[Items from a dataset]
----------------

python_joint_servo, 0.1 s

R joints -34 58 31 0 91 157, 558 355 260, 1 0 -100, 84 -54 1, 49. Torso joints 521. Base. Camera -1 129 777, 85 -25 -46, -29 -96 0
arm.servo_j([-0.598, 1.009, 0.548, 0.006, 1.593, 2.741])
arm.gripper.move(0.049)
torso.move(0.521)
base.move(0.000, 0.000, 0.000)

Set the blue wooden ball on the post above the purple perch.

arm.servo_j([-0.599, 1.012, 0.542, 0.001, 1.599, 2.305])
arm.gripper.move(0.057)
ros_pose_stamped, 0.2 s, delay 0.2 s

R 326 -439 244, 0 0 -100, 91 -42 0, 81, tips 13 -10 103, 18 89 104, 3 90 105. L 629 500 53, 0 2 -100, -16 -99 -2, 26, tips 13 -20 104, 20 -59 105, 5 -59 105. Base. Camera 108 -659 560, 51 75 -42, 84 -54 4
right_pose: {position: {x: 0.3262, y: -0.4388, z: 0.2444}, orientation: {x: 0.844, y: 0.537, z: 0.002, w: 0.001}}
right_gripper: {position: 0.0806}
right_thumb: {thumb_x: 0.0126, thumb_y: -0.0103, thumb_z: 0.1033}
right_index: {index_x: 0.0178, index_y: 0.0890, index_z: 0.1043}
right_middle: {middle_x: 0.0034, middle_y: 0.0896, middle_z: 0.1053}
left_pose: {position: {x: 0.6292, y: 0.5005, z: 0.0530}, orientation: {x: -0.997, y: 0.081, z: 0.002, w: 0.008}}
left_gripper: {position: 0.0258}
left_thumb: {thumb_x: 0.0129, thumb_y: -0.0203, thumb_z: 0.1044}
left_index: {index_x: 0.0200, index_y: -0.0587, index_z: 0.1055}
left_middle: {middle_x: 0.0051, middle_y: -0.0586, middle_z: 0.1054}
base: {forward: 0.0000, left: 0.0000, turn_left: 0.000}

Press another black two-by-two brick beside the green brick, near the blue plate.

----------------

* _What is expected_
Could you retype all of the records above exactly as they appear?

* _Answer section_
python_joint_servo, 0.1 s

R joints -34 58 31 0 91 157, 558 355 260, 1 0 -100, 84 -54 1, 49. Torso joints 521. Base. Camera -1 129 777, 85 -25 -46, -29 -96 0
arm.servo_j([-0.598, 1.009, 0.548, 0.006, 1.593, 2.741])
arm.gripper.move(0.049)
torso.move(0.521)
base.move(0.000, 0.000, 0.000)

Set the blue wooden ball on the post above the purple perch.

arm.servo_j([-0.599, 1.012, 0.542, 0.001, 1.599, 2.305])
arm.gripper.move(0.057)
ros_pose_stamped, 0.2 s, delay 0.2 s

R 326 -439 244, 0 0 -100, 91 -42 0, 81, tips 13 -10 103, 18 89 104, 3 90 105. L 629 500 53, 0 2 -100, -16 -99 -2, 26, tips 13 -20 104, 20 -59 105, 5 -59 105. Base. Camera 108 -659 560, 51 75 -42, 84 -54 4
right_pose: {position: {x: 0.3262, y: -0.4388, z: 0.2444}, orientation: {x: 0.844, y: 0.537, z: 0.002, w: 0.001}}
right_gripper: {position: 0.0806}
right_thumb: {thumb_x: 0.0126, thumb_y: -0.0103, thumb_z: 0.1033}
right_index: {index_x: 0.0178, index_y: 0.0890, index_z: 0.1043}
right_middle: {middle_x: 0.0034, middle_y: 0.0896, middle_z: 0.1053}
left_pose: {position: {x: 0.6292, y: 0.5005, z: 0.0530}, orientation: {x: -0.997, y: 0.081, z: 0.002, w: 0.008}}
left_gripper: {position: 0.0258}
left_thumb: {thumb_x: 0.0129, thumb_y: -0.0203, thumb_z: 0.1044}
left_index: {index_x: 0.0200, index_y: -0.0587, index_z: 0.1055}
left_middle: {middle_x: 0.0051, middle_y: -0.0586, middle_z: 0.1054}
base: {forward: 0.0000, left: 0.0000, turn_left: 0.000}

Press another black two-by-two brick beside the green brick, near the blue plate.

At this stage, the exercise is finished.